Overall, these CX and security moves suggest an industry trend: experience platforms will expand beyond service to include stronger cyber controls. As a result, companies that prioritize both customer outcomes and secure operations will be better positioned to grow in 2026.
Source: CX Today
Holiday Ecommerce and Logistics Trends: Mattel’s leadership shift
Mattel named Natalia Premovic as chief consumer products and experiences officer, effective Jan. 5. She will oversee global consumer products, experiences, publishing, and location-based entertainment. Additionally, she will report directly to CEO Ynon Kreiz and be based at the company’s global headquarters in El Segundo, California. Therefore, Mattel is centralizing consumer-facing functions under a single leader.
This kind of appointment matters to retailers and partners. For example, a unified consumer-products and experiences function can drive consistent merchandising and licensing strategies. As a result, retail partners may see clearer product roadmaps and better-aligned marketing campaigns. Additionally, experience-led leadership can help a brand leverage physical and digital channels more effectively.
For the wider market, executive hires like this signal a focus on experiential revenue streams. Consequently, companies will invest more in partnerships that extend a brand into experiences and publishing. Therefore, expect an increase in cross-industry collaborations, especially where IP and retail meet.
Finally, this leadership change highlights how brands are preparing for a landscape where products and experiences merge.

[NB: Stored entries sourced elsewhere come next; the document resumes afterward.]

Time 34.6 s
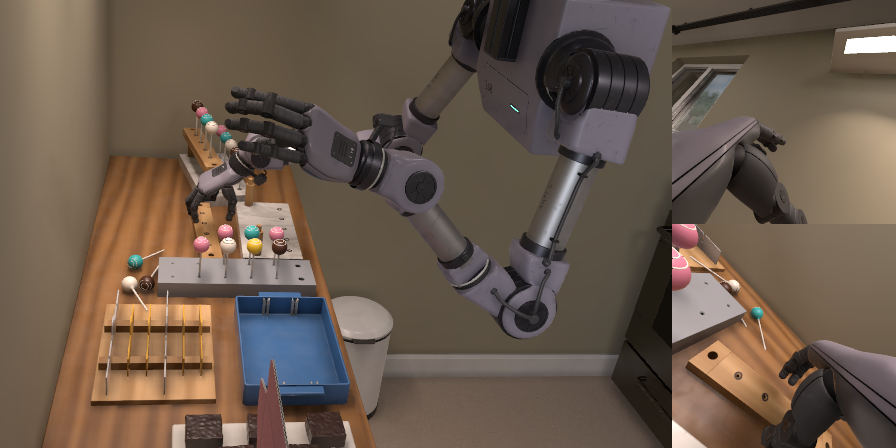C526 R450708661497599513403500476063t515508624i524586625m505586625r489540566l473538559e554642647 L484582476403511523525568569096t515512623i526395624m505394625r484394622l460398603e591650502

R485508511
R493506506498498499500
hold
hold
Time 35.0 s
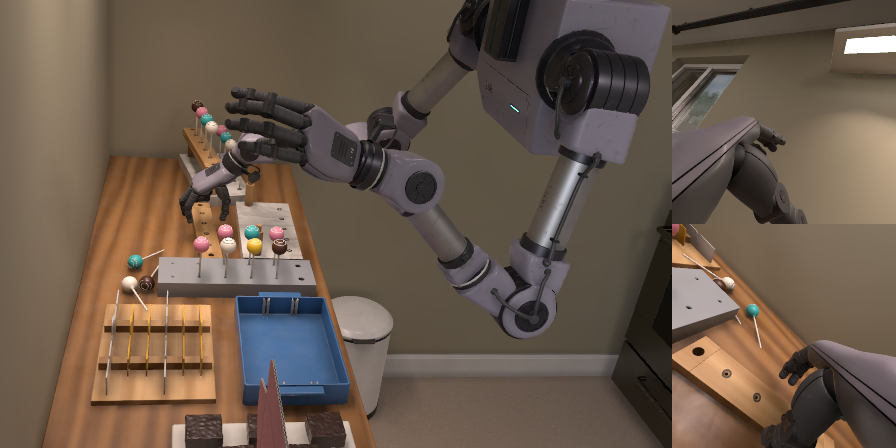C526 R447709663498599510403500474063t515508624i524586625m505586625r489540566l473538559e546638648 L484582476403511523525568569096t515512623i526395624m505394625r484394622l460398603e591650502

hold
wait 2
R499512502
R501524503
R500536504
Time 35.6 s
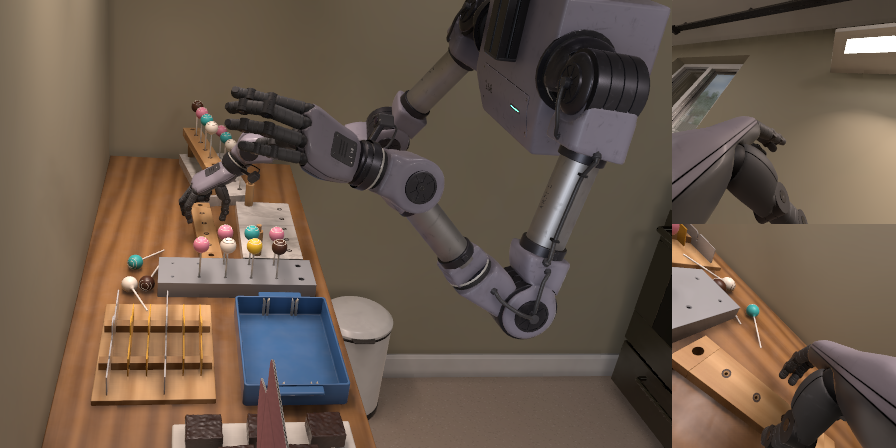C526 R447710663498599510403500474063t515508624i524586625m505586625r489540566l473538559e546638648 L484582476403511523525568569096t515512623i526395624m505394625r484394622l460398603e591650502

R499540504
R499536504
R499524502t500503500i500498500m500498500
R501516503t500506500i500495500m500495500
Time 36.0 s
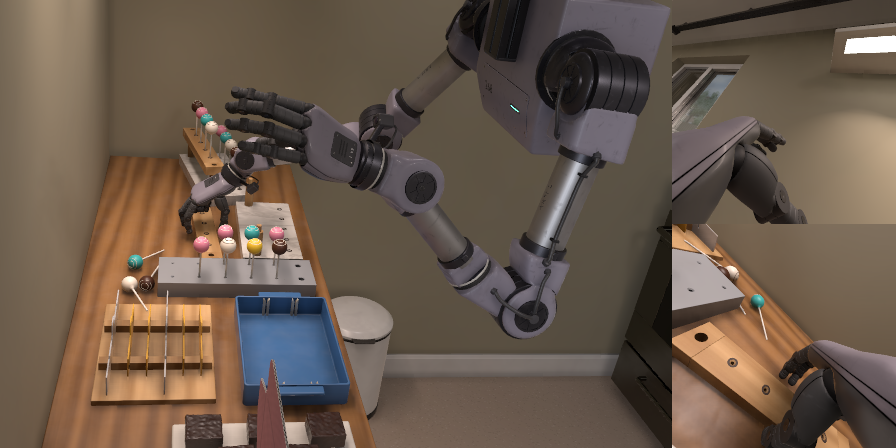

As a result, retailers and logistics providers should watch for new product formats and omnichannel activations in 2026.
Source: Digital Commerce 360
Final Reflection: Connecting the dots for next-year strategy
Together, these stories create a coherent picture. First, consumer demand remains strong. Salesforce’s $1 trillion milestone confirms that. Therefore, companies across retail and logistics are investing to meet this demand. Second, those investments are both public and private. Kroger and Stord are expanding physical capacity in Kentucky. Meanwhile, platform moves and leadership changes—like ServiceNow’s rumored acquisition and Mattel’s new executive—show organizational responses to evolving customer expectations.

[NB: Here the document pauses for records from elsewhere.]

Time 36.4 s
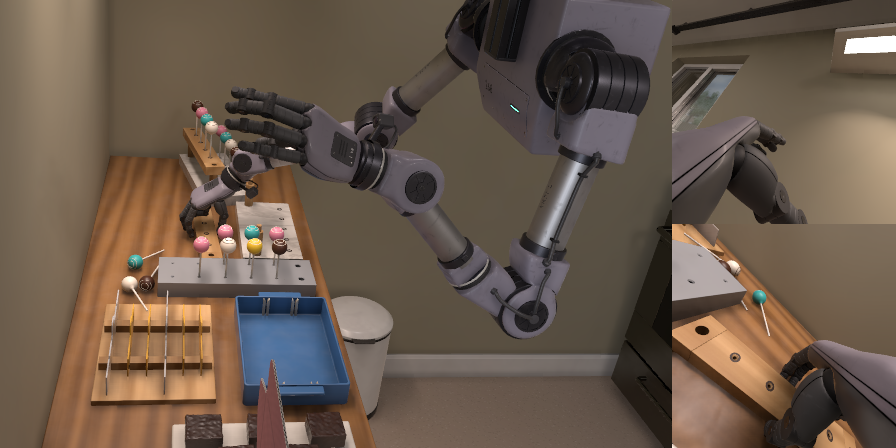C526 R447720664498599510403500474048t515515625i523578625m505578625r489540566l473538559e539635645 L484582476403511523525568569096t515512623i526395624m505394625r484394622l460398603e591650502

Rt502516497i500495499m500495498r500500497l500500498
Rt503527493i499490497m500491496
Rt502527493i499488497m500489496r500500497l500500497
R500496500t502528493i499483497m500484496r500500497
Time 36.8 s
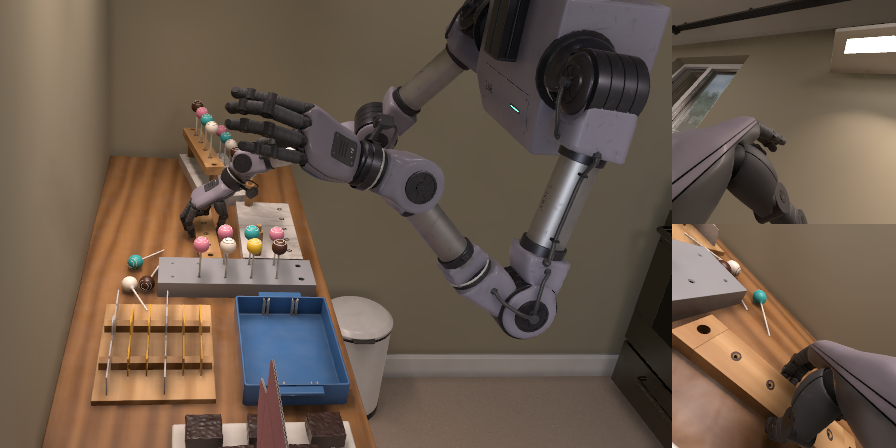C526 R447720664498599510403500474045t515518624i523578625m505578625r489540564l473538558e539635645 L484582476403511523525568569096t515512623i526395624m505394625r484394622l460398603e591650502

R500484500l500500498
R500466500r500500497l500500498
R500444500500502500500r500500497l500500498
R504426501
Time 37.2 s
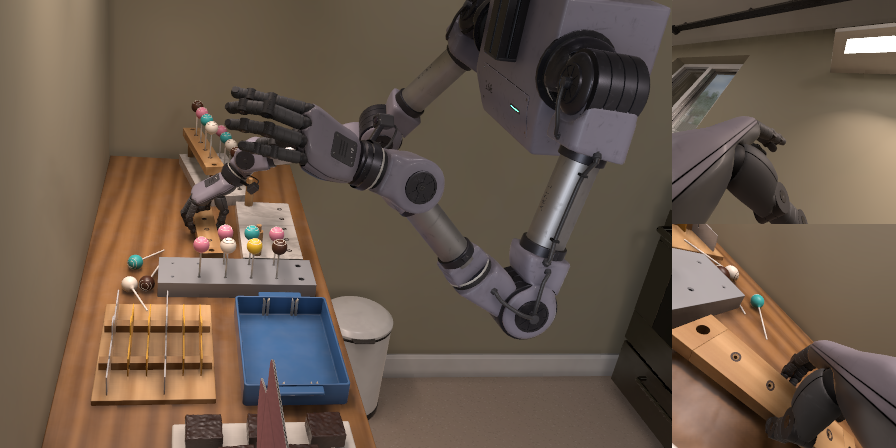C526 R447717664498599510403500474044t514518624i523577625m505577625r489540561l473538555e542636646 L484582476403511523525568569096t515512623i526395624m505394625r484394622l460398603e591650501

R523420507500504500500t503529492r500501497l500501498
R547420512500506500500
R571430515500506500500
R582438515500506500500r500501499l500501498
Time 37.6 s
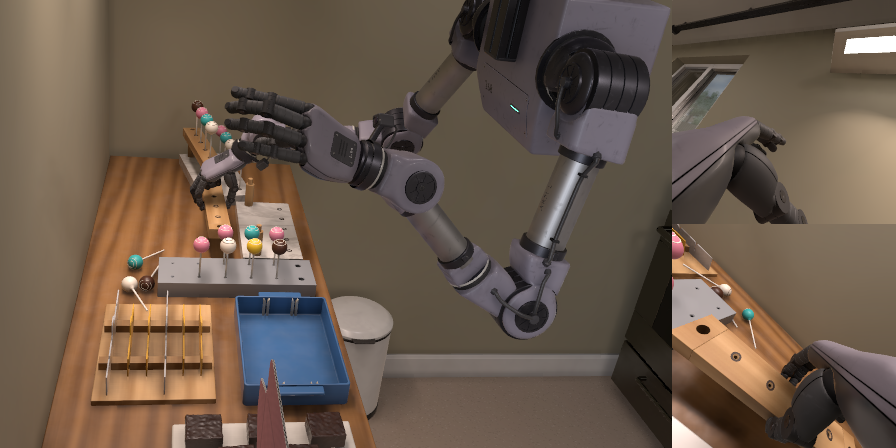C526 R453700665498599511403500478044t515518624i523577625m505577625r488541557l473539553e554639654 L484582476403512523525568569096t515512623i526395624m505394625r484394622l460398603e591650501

For business leaders, the lesson is practical. Invest in capacity where it affects delivery and experience. Additionally, integrate CX and security thinking early. Finally, align leadership and partnerships to move from reactive peak handling to proactive year-round growth. As a result, companies that plan with both operations and customer experience in mind will be more resilient and competitive in 2026.
Overall, the market is adjusting. However, it is also creating opportunities. Therefore, prioritize clear roadmaps, flexible fulfillment partnerships, and secure, experience-focused platforms. Those moves will pay dividends as online shopping continues to grow.